Māori iwi (tribe) in Aotearoa New Zealand

Rongowhakaata is a Māori iwi of the Gisborne region of New Zealand.

==Rongowhakaata, the eponymous ancestor==

The Rongowhakaata iwi takes its name from the eponymous ancestor Rongowhakaata. He was born at Ūawa, now Tolaga Bay, and was the son of Tūmaurirere and Haupūnake. His whakapapa included descent from the sons of Paikea, Rongomaituahu, Marupapanui and Pouheni, and from ancestors associated with the Horouta and Takitimu migrations.

Rongowhakaata later settled in Tūranga. He married three daughters of Moeahu and Koihu: Tūrāhiri, Uetūpuke and Moetai. His union with Tūrāhiri produced their only child, Rongomairatahi. His union with Uetūpuke produced Rongopōpōia, while his union with Moetai produced four daughters: Rongokauae, Rongomoeawa, Tāwakerahui and Kahukuraiti.

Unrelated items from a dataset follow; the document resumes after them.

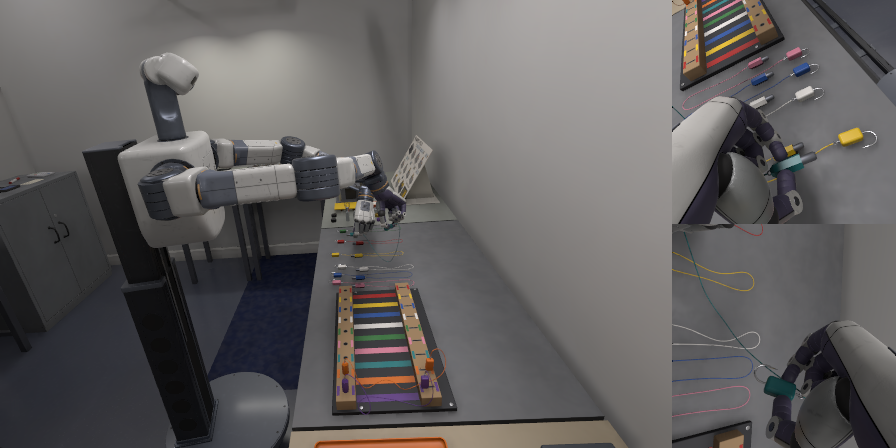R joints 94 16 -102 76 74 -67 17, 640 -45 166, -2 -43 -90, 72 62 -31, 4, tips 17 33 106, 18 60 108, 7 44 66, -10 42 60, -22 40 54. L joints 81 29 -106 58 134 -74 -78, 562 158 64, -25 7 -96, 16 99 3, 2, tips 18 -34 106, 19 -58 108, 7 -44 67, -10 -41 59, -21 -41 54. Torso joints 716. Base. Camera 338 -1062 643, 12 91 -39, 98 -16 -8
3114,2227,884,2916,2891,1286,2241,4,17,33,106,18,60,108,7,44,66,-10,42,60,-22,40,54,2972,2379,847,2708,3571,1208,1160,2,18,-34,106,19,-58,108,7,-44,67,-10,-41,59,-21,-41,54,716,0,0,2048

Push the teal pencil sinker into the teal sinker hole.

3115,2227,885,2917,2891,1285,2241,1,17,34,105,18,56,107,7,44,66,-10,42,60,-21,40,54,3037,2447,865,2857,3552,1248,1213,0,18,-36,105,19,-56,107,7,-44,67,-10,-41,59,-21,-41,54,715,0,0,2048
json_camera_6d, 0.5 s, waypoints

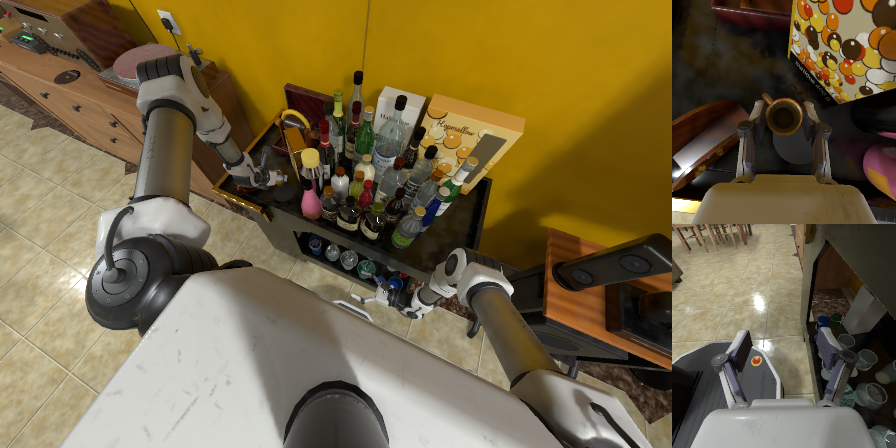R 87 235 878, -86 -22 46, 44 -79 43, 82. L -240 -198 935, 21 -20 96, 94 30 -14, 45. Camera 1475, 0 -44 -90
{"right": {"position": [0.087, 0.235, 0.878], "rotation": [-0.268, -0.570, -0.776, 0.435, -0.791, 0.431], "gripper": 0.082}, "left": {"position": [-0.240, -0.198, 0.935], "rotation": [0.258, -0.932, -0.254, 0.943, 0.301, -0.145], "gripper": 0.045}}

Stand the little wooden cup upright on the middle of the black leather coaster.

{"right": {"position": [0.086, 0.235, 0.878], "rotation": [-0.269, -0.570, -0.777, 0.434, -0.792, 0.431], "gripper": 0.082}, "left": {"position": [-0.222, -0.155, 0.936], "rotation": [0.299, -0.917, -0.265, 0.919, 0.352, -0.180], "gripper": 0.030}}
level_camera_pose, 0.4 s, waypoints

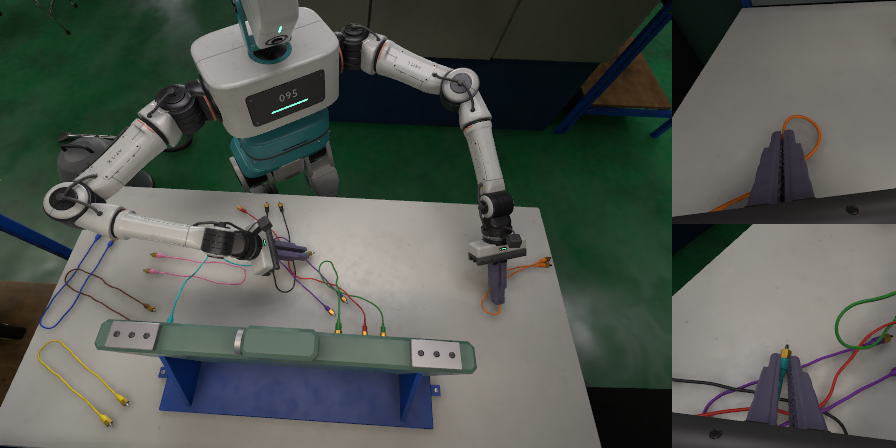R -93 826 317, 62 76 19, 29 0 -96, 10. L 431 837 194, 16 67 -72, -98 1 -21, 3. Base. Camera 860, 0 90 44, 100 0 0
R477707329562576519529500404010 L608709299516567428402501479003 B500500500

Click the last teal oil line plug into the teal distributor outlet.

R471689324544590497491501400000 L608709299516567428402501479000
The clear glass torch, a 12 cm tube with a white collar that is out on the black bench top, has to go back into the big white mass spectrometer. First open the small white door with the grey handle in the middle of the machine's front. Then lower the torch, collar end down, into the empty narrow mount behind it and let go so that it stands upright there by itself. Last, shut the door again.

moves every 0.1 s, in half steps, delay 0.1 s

Through these descendants, Rongowhakaata established whakapapa connections across Tūranga and the wider East Coast. Moetai's daughter, Rongokauae married Tamateakota, a son of Kahungunu and Rongomaiwahine, while another daughter Kahukuraiti married Hauiti, the eponymous ancestor of Te Aitanga-a-Hauiti.

==Hapū of Rongowhakaata==
Rongowhakaata comprises a number of hapū connected through descent and intermarriage. The organisation and identities of these hapū have changed over time. By the 18th and 19th centuries, several major Rongowhakaata hapū operated as independent political groups, with smaller hapū associated with them.

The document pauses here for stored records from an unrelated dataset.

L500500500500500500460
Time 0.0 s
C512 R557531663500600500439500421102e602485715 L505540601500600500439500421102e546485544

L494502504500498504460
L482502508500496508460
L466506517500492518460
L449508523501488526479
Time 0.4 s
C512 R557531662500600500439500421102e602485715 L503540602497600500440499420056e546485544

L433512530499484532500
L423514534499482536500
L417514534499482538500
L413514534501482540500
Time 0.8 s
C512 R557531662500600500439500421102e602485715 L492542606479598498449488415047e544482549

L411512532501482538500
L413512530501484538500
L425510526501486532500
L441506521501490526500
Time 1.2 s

The main contemporary hapū of Rongowhakaata are Ngāti Maru, Ngāti Kaipoho, Ngāi Te Aweawe, Ngāi Tāwhiri, Ngāi Te Kete. Hapū identities and affiliations are not necessarily exclusive. Te Whānau-a-Iwi, for example, has affiliations with both Rongowhakaata and Te Aitanga-a-Māhaki and is closely interconnected with Ngāi Tāwhiri.

===Ngāti Kaipoho===
Ngāti Kaipoho descend from Kaipoho, a descendant of Rongomairatahi through Tūrourou and Whare-rau-o-te-tahinga. Kaipoho established Tapui Pā on the western bank of the Te Arai River and maintained a fishing settlement at Te Kōwhai, near Pakirikiri. He was killed at the battle of Taitimuroa and was later avenged by his son Te Aweawe.

Ngāti Kaipoho developed from the descendants of Kaipoho and his sons Hūkaipū, Mōkaiohungia and Te Aweawe. Hapū associated with their descendants included Ngāi Te Aweawe, Ngāti Rua, Ngāi Tūrehe, Ngāti Pakirehe and Ngāi Te Aringaiwaho.

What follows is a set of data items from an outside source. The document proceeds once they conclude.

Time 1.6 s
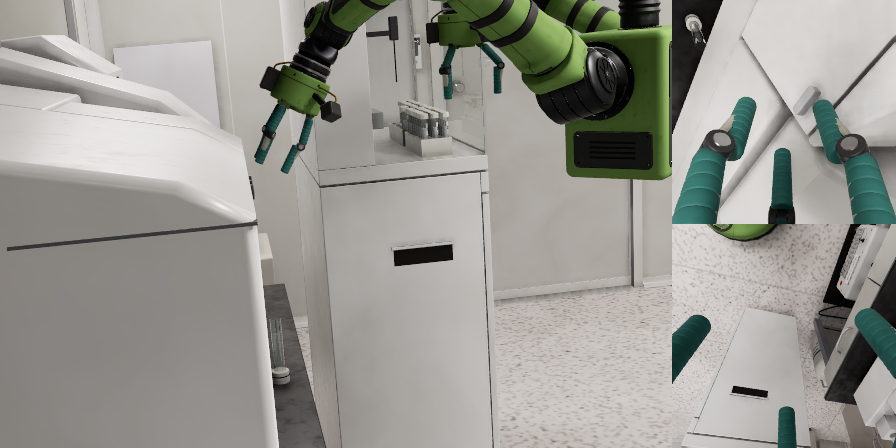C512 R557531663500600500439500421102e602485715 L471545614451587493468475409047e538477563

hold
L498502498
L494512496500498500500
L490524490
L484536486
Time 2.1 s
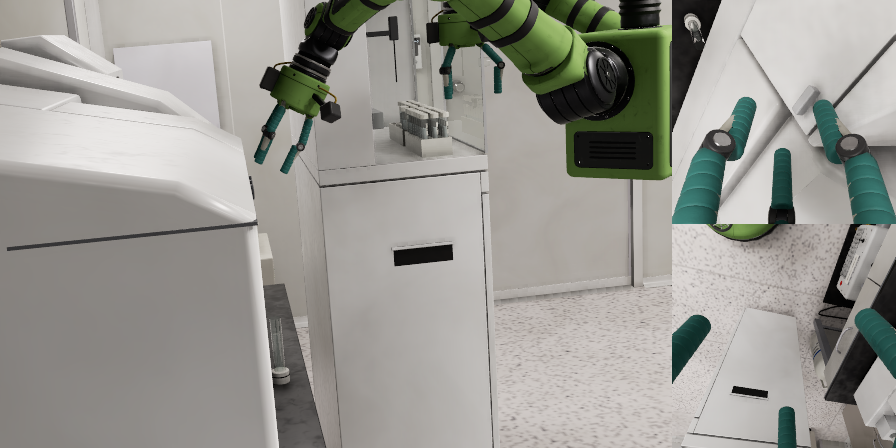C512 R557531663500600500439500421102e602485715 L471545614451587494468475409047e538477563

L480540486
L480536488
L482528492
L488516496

The Tūranga style of Māori carving, also known as the Kaipoho or Manutūkē style, is particularly associated with Ngāti Kaipoho.

===Ngāi Te Aweawe===
Ngāi Te Aweawe descend from Kaipoho through Te Aweawe. The hapū traces descent through two ancestors of that name, Te Aweawe I and his descendant Te Aweawe II.

Te Aweawe I avenged the death of Kaipoho and subsequently occupied Tapui Pā. Although descended from Kaipoho, Ngāi Te Aweawe developed a distinct hapū identity and was recorded as an independent group during the 19th century.

===Ngāi Tāwhiri===
Ngāi Tāwhiri descend from Rongomaimihiao through her three children, Tāwhirimātea, Tūtekiki and Māteroa. By the 19th century, Ngāi Tāwhiri was recorded as a major Rongowhakaata hapū operating as an independent political group.

Ngāi Tāwhiri is closely interconnected with Te Whānau-a-Iwi through intermarriage, shared interests and leadership. Te Whānau-a-Iwi has whakapapa affiliations with both Te Aitanga-a-Māhaki and Rongowhakaata, and successive intermarriage strengthened its connections with Ngāi Tāwhiri.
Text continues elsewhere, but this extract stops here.